Nuclear não é verde: é caro, lento e deixa um legado tóxico
Sílvia Moutinho | 6 de Julho de 2025
Chamar “energia verde” ao nuclear é mais do que um erro semântico — é uma escolha política. Um disfarce de inovação que empurra para amanhã o risco que já mora hoje. Uma tecnologia que exige minas, milhões e milénios, mas continua a ser vendida como solução limpa e moderna. É o triunfo do álibi sobre o futuro.
Desde 1985, a Quercus assumiu uma posição clara contra o nuclear, numa época marcada pelo desastre de Chernobyl e pelas promessas ilusórias de progresso. Por trás da eletricidade barata, via-se já o rasto de resíduos tóxicos, riscos graves e uma dependência tecnológica com efeitos que duram milénios.
Portugal teve — e tem — uma tradição antinuclear enraizada. Ainda antes da Quercus, os anos 70 já ecoavam slogans como “Antes ativos hoje que radioativos amanhã”. A icónica flor sorridente e a frase “Nuclear? Não, obrigado” espalharam-se como símbolo de resistência cívica. A Quercus herdou essa insubmissão e deu-lhe corpo, rigor e persistência.
Em 2009, a associação consolidou a sua posição no documento “Posicionamento da Quercus sobre a Energia Nuclear”, onde afirmou, sem hesitação: o nuclear não é solução para a crise climática — é parte do problema. O diagnóstico assenta em quatro pilares que continuam válidos: risco, resíduos, custo e tempo. E nenhum deles mudou. O que mudou foi o marketing.
Fukushima, em 2011, foi mais uma lição ignorada. Um sismo, um tsunami e a falência de três reatores. A água de arrefecimento tornou-se tóxica e, anos depois, o Japão devolveu-a ao oceano, processada mas contaminada, com milhares de toneladas de lamas radioativas ainda hoje armazenadas sem solução. A crise não é exceção — é inerente.
O maior tabu do nuclear são os resíduos. Não desaparecem, não se transformam, não se esquecem. Continuam ativos durante milhares de anos, exigindo túneis profundos e silêncios ainda mais profundos. As tecnologias de armazenamento geológico definitivo continuam teóricas. Na prática, os resíduos estão guardados em contentores provisórios, vulneráveis ao tempo, ao erro e à política.
Economicamente, o nuclear é insustentável. Cada central custa entre 7 e 10 mil milhões de euros e acumula atrasos, como o caso de Flamanville, em França, que já ultrapassou os 13 mil milhões e 12 anos de derrapagem. Tudo isto para uma energia que chega tarde demais num planeta em emergência.
E há mais: o nuclear concentra poder, tecnologia e território. Exige decisões centralizadas, forças policiais, silos e blindagem. É o oposto de uma transição energética justa, renovável e descentralizada. É o petróleo com outra farda.

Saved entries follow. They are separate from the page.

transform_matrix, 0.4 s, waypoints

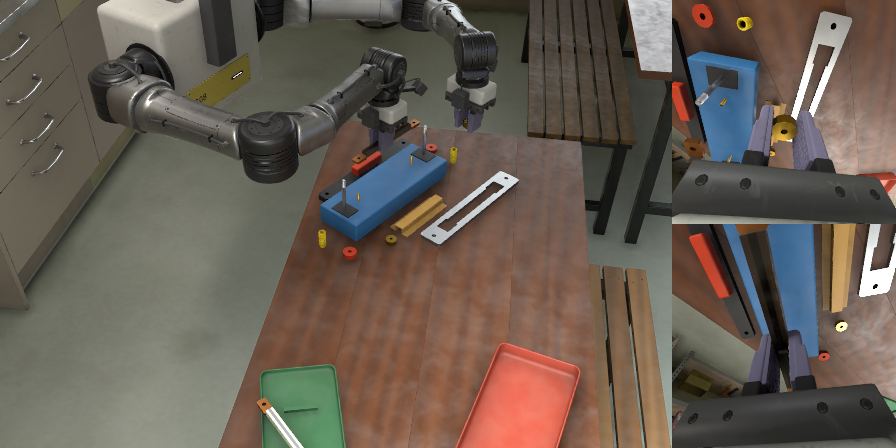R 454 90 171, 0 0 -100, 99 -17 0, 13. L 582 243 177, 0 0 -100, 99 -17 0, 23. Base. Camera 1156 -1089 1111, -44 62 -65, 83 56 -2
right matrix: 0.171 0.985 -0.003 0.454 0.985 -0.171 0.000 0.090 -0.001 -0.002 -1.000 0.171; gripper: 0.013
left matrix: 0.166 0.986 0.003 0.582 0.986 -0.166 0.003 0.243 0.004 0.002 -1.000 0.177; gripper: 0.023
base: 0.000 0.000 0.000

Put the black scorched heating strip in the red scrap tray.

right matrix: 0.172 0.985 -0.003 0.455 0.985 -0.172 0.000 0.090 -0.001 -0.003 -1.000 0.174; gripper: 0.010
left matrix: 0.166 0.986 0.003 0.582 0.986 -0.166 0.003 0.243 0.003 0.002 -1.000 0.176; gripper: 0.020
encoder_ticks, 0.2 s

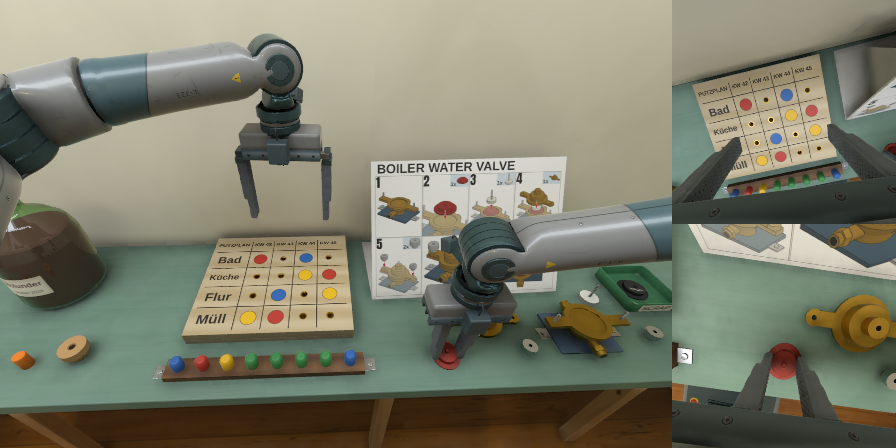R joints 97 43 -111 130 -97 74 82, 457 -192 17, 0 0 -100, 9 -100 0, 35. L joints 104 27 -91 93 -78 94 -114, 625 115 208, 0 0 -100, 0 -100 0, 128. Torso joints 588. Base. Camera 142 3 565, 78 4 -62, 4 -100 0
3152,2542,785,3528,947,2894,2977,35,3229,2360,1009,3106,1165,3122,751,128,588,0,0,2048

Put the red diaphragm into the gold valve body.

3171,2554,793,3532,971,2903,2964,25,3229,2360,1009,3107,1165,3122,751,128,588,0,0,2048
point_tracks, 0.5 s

A Quercus tem um longo historial de oposição à central nuclear de Almaraz, junto ao Tejo e à fronteira. Nos anos 90, denunciou os riscos da infraestrutura envelhecida e, em 2017, uniu-se ao Movimento Ibérico Antinuclear contra a construção do armazém de resíduos (ATI). A ação cívica e diplomática pressionou o governo português e contribuiu para a promessa de encerramento da central até 2027 — uma vitória do movimento e da persistência.
Perante a crise energética, cresce a tentativa de reabilitar o nuclear como “energia verde”, com França a liderar a pressão na Europa empurrando o átomo para dentro da taxonomia europeia das energias “verdes”. Mas por trás do rótulo está o lóbi, não o consenso. A baixa pegada de carbono não apaga o custo social, os riscos e o legado tóxico que transporta.
O nuclear não é verde. É cinzento, pesado, lento e caro. E deixa um legado que nenhuma geração futura pediu para herdar. Se o que está em causa é salvar o clima, então é tempo de rejeitar os atalhos perigosos e investir no que já funciona: energias renováveis, descentralizadas, justas e acessíveis.
O amanhã constrói-se com renováveis, mudança de hábitos relativamente ao uso das energias— e com a coragem de dizer não às falsas soluções, não com depósitos de silêncios profundos.